Einojuhani Rautavaara

Born in Helsinki, Finland, Einojuhani Rautavaara has most recently gained popularity in the United States in the last decade, particularly with the Symphony No. 7, Angel of Light. He studied composition at the Sibelius Academy in Helsinki from 1948 to 1952, and began studies in 1955 at the Juilliard School in New York with Vincent Persichetti. He also worked at Tanglewood with Aaron Copland and Roger Sessions. Rautavaara has composed seven operas, eight symphonies, seven concerti for various instruments, including three piano concerti, and numerous chamber and vocal works.
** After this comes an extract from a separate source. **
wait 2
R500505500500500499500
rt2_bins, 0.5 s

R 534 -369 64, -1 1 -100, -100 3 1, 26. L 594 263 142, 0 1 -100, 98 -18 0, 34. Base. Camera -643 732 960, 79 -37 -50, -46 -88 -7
According to the composer, ‘the fantasy world of this series has often been misunderstood. These angels do not stem from any children’s tale; they are an archetype, one of mankind’s oldest traditions and perennial companions. As C.G. Jung says, “Nobody can stand the total loss of the archetype.” It must follow us and we must follow it, even today, if we wish to control our lives and understand the world.’ The imagery that Rautavaara employs in relating his thoughts on angels harks back to his childhood as he notes that “again and again in my dreams, an enormous, grey, powerful, silent creature would approach me and clasp me in its arms so I feared its mighty presence would suffocate me. I struggled for dear life…until I awoke. The figure came back night after night, and I spent the days fearing its return. Finally, after dozens of these battles, I learned to surrender, to become part of it, and after a while, the nocturnal visits ended.” Later in his writings on the subject he made connections to the poetry of William Blake and Rainer Maria Rilke’s images of angels: “…ein jeder Engel ist schrecklich…” (‘…every angel is terrible…”). The impetus, as the composer notes, for the 1st of his ‘Angels’ works was in Rilke’s verses ‘…es nähme einer mich plötzlich ans Herz: ich verginge von seinem stärkeren Dasein” (”…should one suddenly press me to his heart: I would perish by his more powerful presence…”) Such is the dark imagery associated to these series of works on the subject. The Angel of Dusk, Concerto for Double Bass (1980/1993) is the 2nd piece in Rautavaara’s ‘Angel Series’ beginning with his Angels and Visitations (1978), Playgrounds for Angels (1981), and his Angel of Light, Symphony #7 (1994). The following are the composer’s own notes on the Angel of Dusk, Concerto for Double Bass, Two Pianos and Percussion:

This concerto was initially requested by Olga Koussevitzky, who had been my patron while I was a student, when I met her in New York in 1977, two decades after my study in New York.. While Returning to Helsinki I was reflecting over this new challenge when, looking out of the window of the plane, I saw a strikingly shaped cloud, grey but pierced with colour, rising above the Atlantic horizon. Suddenly the words ‘Angel of Dusk’ came to mind. These words remained with me and returned to me, like a mantra, when I heard of the news of Olga Kousevitzky’s death the following year and the project had to be postponed. A couple of years later the idea of such a concerto resurfaced when the Finnish Broadcasting Corporation commissioned the work. The help of double bass virtuoso Olli Kosonen was quite indispensable during my work on the piece and, by borrowing a double bass and experimenting at home, I also worked out new types of playing technique for this unusual but captivating solo instrument. In the first movement the double bass’s songful cantilena is interrupted time after time by dissonant outbursts from the orchestra. These grow and compel the solo instrument to participate in a dialogue which eventually displaces the original theme. This sort of so-called ‘disturbance technique’ occurs frequently in my works from the 1970’s. The second movement is a solo cadenza, in which the fantastic tonal colours and techniques only provoke passing comments from the orchestra. The final movement begins with a gradually rising, peaceful swaying theme. This gives way to rapid figurations from the double bass, frames by strokes from the orchestra, until eventually the soloist and orchestra join together in a final catharsis.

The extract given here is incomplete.